Pipelines
Configure automated data ingestion workflows
What is a Pipeline?#
A Pipeline is a configured workflow that defines how documents are ingested, processed, and stored in a Knowledge Base. Each pipeline connects four key components:
Pipeline Architecture#
Where data comes from (files, web, Google Drive, video)
AI model for semantic chunking (Gemini, OpenAI)

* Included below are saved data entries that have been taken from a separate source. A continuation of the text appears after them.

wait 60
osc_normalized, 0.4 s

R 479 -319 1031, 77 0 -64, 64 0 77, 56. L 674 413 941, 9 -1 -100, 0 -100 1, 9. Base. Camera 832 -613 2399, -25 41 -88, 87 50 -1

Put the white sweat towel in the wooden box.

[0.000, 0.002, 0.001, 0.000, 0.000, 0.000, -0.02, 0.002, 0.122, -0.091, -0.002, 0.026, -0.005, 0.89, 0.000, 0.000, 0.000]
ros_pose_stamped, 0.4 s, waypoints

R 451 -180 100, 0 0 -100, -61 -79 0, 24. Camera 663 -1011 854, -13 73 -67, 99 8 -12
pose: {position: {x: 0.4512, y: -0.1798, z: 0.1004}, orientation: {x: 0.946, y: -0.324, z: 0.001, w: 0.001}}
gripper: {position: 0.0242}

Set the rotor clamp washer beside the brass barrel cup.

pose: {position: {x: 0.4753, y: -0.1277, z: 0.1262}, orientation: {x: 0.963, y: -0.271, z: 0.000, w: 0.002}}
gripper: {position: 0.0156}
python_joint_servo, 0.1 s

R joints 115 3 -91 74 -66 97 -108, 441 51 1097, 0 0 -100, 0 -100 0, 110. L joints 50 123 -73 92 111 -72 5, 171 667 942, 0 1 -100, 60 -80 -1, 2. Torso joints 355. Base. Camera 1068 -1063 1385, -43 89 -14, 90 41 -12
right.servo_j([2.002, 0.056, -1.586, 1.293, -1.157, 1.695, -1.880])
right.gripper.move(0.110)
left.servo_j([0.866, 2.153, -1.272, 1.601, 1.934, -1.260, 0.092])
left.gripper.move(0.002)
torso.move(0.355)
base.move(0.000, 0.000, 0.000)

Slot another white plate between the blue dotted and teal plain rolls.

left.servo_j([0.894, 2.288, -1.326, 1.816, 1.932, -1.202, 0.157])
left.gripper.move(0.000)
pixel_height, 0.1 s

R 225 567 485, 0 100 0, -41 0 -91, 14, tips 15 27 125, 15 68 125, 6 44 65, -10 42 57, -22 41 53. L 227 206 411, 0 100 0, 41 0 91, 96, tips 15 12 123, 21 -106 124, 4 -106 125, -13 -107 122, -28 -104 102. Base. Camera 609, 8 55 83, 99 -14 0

Generates vector embeddings (OpenAI)
Where vectors are stored (pgvector)
Creating a Pipeline#
Via API#
curl -X POST http://localhost:3000/api/v2/knowledgebases/{kbId}/pipelines \
-H "Authorization: Bearer YOUR_JWT_TOKEN" \
-H "Content-Type: application/json" \
-d '{
"name": "PDF Document Pipeline",
"description": "Process uploaded PDF files",
"sourceConnectorConfigId": "uuid-of-source-config",
"parserModelConfigId": "uuid-of-parser-config",
"embeddingModelConfigId": "uuid-of-embedding-config",
"destinationConnectorConfigId": "uuid-of-destination-config"
}'
Pipeline Configuration#
| Field | Required | Description |
|---|---|---|
name | Required | Pipeline name (max 255 chars) |
description | Optional | Optional description |
sourceConnectorConfigId | Required | Source connector configuration |
parserModelConfigId | Required | AI model for parsing |
embeddingModelConfigId | Required | Model for embeddings |
destinationConnectorConfigId | Required | Vector storage destination |
parsingPrompt | Required | Custom parsing instructions |
metadataParsingPrompt | Optional | Custom metadata extraction |
isMetadataPrompt | Optional | Enable metadata extraction |
Scheduling#
Pipelines can be scheduled to run automatically:
{
"scheduleConfig": {
"enable_automation": true,
"interval_type": "Daily",
"interval_time": "09:00",
"timezone": "UTC"
}
}
Scheduling requires ENABLE_SCHEDULER=true in your environment configuration.
Executing a Pipeline#
Manual Execution#
Execute a pipeline immediately:
curl -X POST http://localhost:3000/api/v2/knowledgebases/{kbId}/pipelines/{pipelineId}/execute \
-H "Authorization: Bearer YOUR_JWT_TOKEN" \
-H "Content-Type: application/json" \
-d '{
"files": [/* file data */]
}'
Execution Status#
Each execution creates a tracking record:
| Status | Description |
|---|---|
pending | Execution queued |
processing | Currently processing |
completed | Successfully finished |
partial_failed | Some documents failed |
failed | Execution failed |
View Execution History#
curl http://localhost:3000/api/v2/knowledgebases/{kbId}/pipelines/{pipelineId}/executions \
-H "Authorization: Bearer YOUR_JWT_TOKEN"
Custom Prompts#
Customize how documents are parsed:
Parsing Prompt#
Control how the AI chunks your documents:
{
"parsingPrompt": "Extract information focusing on: \n1. Key definitions\n2. Code examples\n3. Step-by-step instructions\nPreserve code blocks exactly as written."
}
Metadata Extraction#
Extract structured metadata from documents:
{
"isMetadataPrompt": true,
"metadataParsingPrompt": "Extract: title, author, date, keywords, summary (max 200 words)"
}
Pipeline Status#
| Status | Description |
|---|---|
active | Pipeline is enabled and can be executed |
inactive | Pipeline is disabled |
Best Practices#
Tailor your parsing prompt to your document type:
- Legal docs: Focus on clauses, definitions, obligations
- Technical docs: Preserve code, command examples
- Research papers: Extract citations, methodology, findings
Regularly check execution status to catch failures early.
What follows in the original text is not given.